Two writers….
“Then he set off with his new master through the steep slanting forests of the mountain isle, through the leaves and the shadows of bright autumn”. So ends the first chapter of ‘A Wizard of Earthsea’ by Ursula K. Le Guin. The young boy Ged sets off to learn to be a wizard and so fulfil his destiny and his world opens up in front of him with all its light and all its darkness. I was saddened to learn of the death of Le Guin at the age of 88 and it is hard to think that there will be no more books from her far reaching imagination. She was one of the many writers I started to read in my late teens and twenties as I was hoovering up science fiction like the nerd I have always been. For classic space opera it was Robert Heinlein and James Blish, Thomas Disch, Philip K. Dick and Samuel Delany’s novel ‘Dhalgren’ provided the experimental stuff but for sheer poetry it was always Ray Bradbury and UKLG.
My trends in reading have come and gone, and my tastes have changed but Le Guin’s stories have always entranced me. I think of the world of Winter that she created for her novel ‘The Left Hand of Darkness’, with its ambisexual inhabitants who only assume a gender in order to reproduce, the horror of totalitarianism and the striking love story at the heart of the book. Then there is her chilling allegory for environmental degradation and the Vietnam War ‘The Word for World is Forest’, and ‘The Dispossessed’ (subtitled ‘An Ambiguous Utopia’), a marvellous political story about science, community and the ways that very different societies interact. Or there are her short stories she recently collected in two volumes (‘The Unreal and the Real’). It really is difficult to choose which books to recommend because her vision is so deep and so rich. My copy of the novella ‘Forest’ is included in Harlan Ellison’s ground-breaking 1976 anthology ‘Again, Dangerous Visions’ and Ellison’s affectionate foreword to the story refers to Le Guin’s kindness to her fellow writers and her fearlessness as a female writer in a (mainly) masculine world. The musician Sting once recounted meeting the great Gil Evans and singing with his orchestra in a small New York club – he said it was a bit like meeting a wise and benevolent being from Star Trek. I think of Le Guin a bit like that, her poise and imagination contains a wisdom that is both here and also beyond.
I also remember an interview she gave to the writer China Mieville on BBC Radio 4 on the occasion of her 80th birthday where she was revealed as gracious and witty and someone whose vision remained vital and undimmed by age.

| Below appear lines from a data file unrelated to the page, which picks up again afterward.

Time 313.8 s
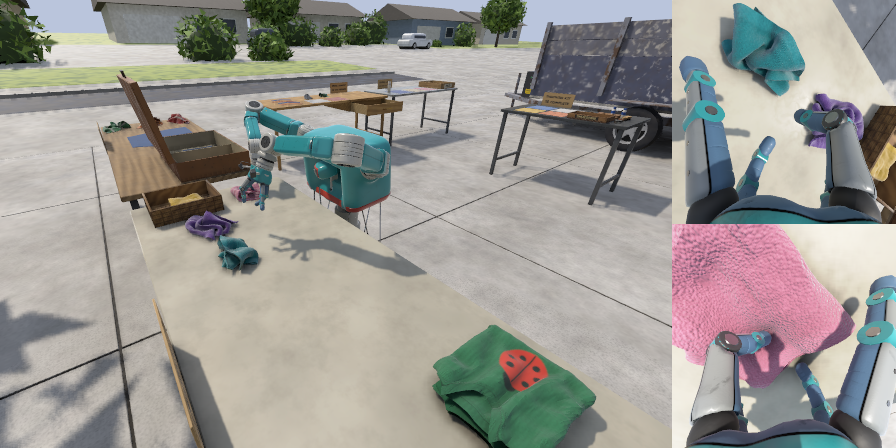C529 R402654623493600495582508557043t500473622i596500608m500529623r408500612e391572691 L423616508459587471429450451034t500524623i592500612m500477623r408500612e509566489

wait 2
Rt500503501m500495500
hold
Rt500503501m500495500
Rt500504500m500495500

I taped the programme when it first came out and hearing of her death I was digging through my shoe-boxes to find the tape and enjoy it again. Out of the many stories she wrote Le Guin knew above all that science fiction could be a way to tell a good story and reflect of issues of race, gender and technology and as Margaret Atwood recently observed “Science fiction is always really about now. What else could it be about?”
Another of my favourite writers passed away recently; in the overcrowded world of crime fiction Sue Grafton is known principally for her series of ‘alphabet’ novels featuring the private investigator Kinsey Millhone. Ms Millhone is an individual and determinedly independent detective who takes no prisoners in her scrupulous investigations. A series with continuing characters can be prone to routine and formula but because Sue Grafton set these books just as determinedly in the pre- internet and mobile age so Kinsey has to solve her cases the old fashioned way, this perspective makes these stories individual and compelling because the reader has to enter that almost forgotten time before technology ruled our lives. Given a cast of a characters and a sympathetic heroine you have a near perfect formula.
In my opinion Kinsey is as near to an old fashioned gumshoe as you can get since the age of Chandler and Hammett. She doggedly follows every lead and works hard to bring justice to her clients. Every book from ‘A is for Alibi’ to ‘Y is for Yesterday’ has its fair share of thrills and spills and the darkness that inevitably comes with dealing with crime. But now the series is over, and the saddest words I read in the statement made by Sue Grafton’s family were that, apart from the passing of a great writer, in her case, the alphabet would end with ‘Y’ as nobody else would finish the sequence!
Two voices stilled, but the books remain. Rest in peace.